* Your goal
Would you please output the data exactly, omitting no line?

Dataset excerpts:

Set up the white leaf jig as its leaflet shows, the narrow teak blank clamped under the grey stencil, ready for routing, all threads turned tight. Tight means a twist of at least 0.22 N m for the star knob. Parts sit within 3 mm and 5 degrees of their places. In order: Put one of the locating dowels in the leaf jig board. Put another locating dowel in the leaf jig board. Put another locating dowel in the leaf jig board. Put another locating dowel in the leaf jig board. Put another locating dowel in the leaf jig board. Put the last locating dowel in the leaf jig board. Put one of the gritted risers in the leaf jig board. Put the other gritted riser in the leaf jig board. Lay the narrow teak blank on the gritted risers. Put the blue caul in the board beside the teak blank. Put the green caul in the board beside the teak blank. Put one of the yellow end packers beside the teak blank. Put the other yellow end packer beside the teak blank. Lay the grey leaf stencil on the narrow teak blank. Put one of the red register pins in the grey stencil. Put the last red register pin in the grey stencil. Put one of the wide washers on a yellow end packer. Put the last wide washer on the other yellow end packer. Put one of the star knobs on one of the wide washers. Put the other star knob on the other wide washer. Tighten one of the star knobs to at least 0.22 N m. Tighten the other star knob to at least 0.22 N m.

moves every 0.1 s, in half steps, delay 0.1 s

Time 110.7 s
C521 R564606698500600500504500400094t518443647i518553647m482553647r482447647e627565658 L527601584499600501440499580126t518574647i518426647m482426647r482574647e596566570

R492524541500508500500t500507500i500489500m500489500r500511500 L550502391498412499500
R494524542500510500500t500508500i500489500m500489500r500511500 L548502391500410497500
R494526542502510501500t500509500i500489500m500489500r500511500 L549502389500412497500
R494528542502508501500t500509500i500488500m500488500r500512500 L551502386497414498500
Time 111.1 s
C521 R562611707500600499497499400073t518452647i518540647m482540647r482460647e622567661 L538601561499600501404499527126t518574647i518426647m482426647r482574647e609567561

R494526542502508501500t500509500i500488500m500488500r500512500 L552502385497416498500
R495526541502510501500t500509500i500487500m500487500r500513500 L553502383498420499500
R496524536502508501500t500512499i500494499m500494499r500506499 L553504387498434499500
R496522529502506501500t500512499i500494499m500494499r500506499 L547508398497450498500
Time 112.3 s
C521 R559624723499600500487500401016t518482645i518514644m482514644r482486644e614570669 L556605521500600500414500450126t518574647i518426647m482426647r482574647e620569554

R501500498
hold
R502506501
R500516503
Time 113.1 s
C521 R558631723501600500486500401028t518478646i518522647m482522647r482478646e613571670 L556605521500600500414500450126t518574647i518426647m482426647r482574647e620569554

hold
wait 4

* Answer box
Set up the white leaf jig as its leaflet shows, the narrow teak blank clamped under the grey stencil, ready for routing, all threads turned tight. Tight means a twist of at least 0.22 N m for the star knob. Parts sit within 3 mm and 5 degrees of their places. In order: Put one of the locating dowels in the leaf jig board. Put another locating dowel in the leaf jig board. Put another locating dowel in the leaf jig board. Put another locating dowel in the leaf jig board. Put another locating dowel in the leaf jig board. Put the last locating dowel in the leaf jig board. Put one of the gritted risers in the leaf jig board. Put the other gritted riser in the leaf jig board. Lay the narrow teak blank on the gritted risers. Put the blue caul in the board beside the teak blank. Put the green caul in the board beside the teak blank. Put one of the yellow end packers beside the teak blank. Put the other yellow end packer beside the teak blank. Lay the grey leaf stencil on the narrow teak blank. Put one of the red register pins in the grey stencil. Put the last red register pin in the grey stencil. Put one of the wide washers on a yellow end packer. Put the last wide washer on the other yellow end packer. Put one of the star knobs on one of the wide washers. Put the other star knob on the other wide washer. Tighten one of the star knobs to at least 0.22 N m. Tighten the other star knob to at least 0.22 N m.

moves every 0.1 s, in half steps, delay 0.1 s

Time 110.7 s
C521 R564606698500600500504500400094t518443647i518553647m482553647r482447647e627565658 L527601584499600501440499580126t518574647i518426647m482426647r482574647e596566570

R492524541500508500500t500507500i500489500m500489500r500511500 L550502391498412499500
R494524542500510500500t500508500i500489500m500489500r500511500 L548502391500410497500
R494526542502510501500t500509500i500489500m500489500r500511500 L549502389500412497500
R494528542502508501500t500509500i500488500m500488500r500512500 L551502386497414498500
Time 111.1 s
C521 R562611707500600499497499400073t518452647i518540647m482540647r482460647e622567661 L538601561499600501404499527126t518574647i518426647m482426647r482574647e609567561

R494526542502508501500t500509500i500488500m500488500r500512500 L552502385497416498500
R495526541502510501500t500509500i500487500m500487500r500513500 L553502383498420499500
R496524536502508501500t500512499i500494499m500494499r500506499 L553504387498434499500
R496522529502506501500t500512499i500494499m500494499r500506499 L547508398497450498500
Time 112.3 s
C521 R559624723499600500487500401016t518482645i518514644m482514644r482486644e614570669 L556605521500600500414500450126t518574647i518426647m482426647r482574647e620569554

R501500498
hold
R502506501
R500516503
Time 113.1 s
C521 R558631723501600500486500401028t518478646i518522647m482522647r482478646e613571670 L556605521500600500414500450126t518574647i518426647m482426647r482574647e620569554

hold
wait 4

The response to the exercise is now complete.